Evolutionary plan patching
We evolve query plans through iterative refinement. The system generates candidate improvements (via JSON patches) using GPT-5, validates each change, and keeps patches that reduce latency. Once these patches are applied, the system tries again to generate new candidates starting from the new plans. By building on successful optimizations across multiple steps, this evolutionary approach achieves better speedups than simply sampling many plans independently.
Not all queries can be effectively optimized, as the plans might already be optimal, but we find that in our sampled datasets, 60.8% of those queries could be optimized by more than 5%. The following figure shows the improvements on one of our derived datasets:

Transferring speedups across scale factors
The benchmarks we use expose a scale factor parameter that scales table cardinalities while keeping the underlying schema fixed.

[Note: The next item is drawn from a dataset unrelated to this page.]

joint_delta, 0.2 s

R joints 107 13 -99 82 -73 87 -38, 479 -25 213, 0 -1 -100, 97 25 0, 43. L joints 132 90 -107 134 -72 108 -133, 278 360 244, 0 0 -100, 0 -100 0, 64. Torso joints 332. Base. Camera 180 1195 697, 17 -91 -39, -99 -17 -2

In practice, this lets us build a smaller prototype database (e.g., Scale Factor 3, or SF3) and a larger production-like database (e.g., SF10) that share the same structure but differ only in size.
Because exploring many candidate plans on full-scale data is expensive (each step requires executing the query plus paying and waiting for LLM-generated patches), we first discover good optimized plans on SF3 using evolutionary search. For each query, we then transfer the best SF3 plan to SF10 using a deterministic, rule-based script. This script matches scan operators across scales via normalized schema / projection / predicate signatures and rewrites the SF3 optimized plan into a runnable SF10 plan, preserving structural edits such as join reorderings and join-side swaps while enforcing safety checks (e.g., no dangling references, valid DAG topology).

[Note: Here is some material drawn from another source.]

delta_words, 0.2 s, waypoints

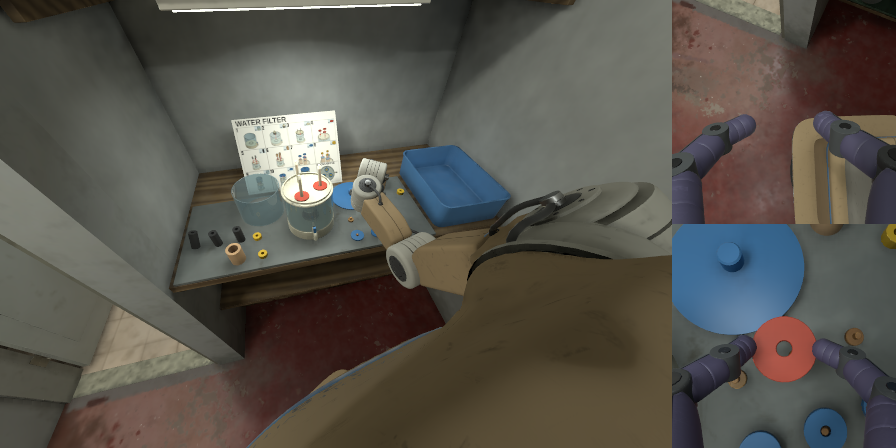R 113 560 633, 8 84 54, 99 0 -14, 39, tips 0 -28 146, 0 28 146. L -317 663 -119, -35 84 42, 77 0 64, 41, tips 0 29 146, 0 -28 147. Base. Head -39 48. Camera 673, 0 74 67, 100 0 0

Empirically, every optimized plan we selected at SF3 could be successfully transferred to SF10, and the resulting speedups closely tracked the original ones. This validates a practical “optimize small, deploy large” workflow: run the expensive search once on a compact replica of the workload, then lift the resulting plans to larger production databases with minimal additional engineering effort.

Conclusion
DBPlanBench establishes that LLMs can effectively function as semantic cardinality estimators to correct physical plan errors that statistical heuristics miss. By combining compact plan serialization with evolutionary patch search, the system achieves significant reductions in execution time and memory pressure without requiring changes to the core database engine. The harness and code are released as open-source for further research.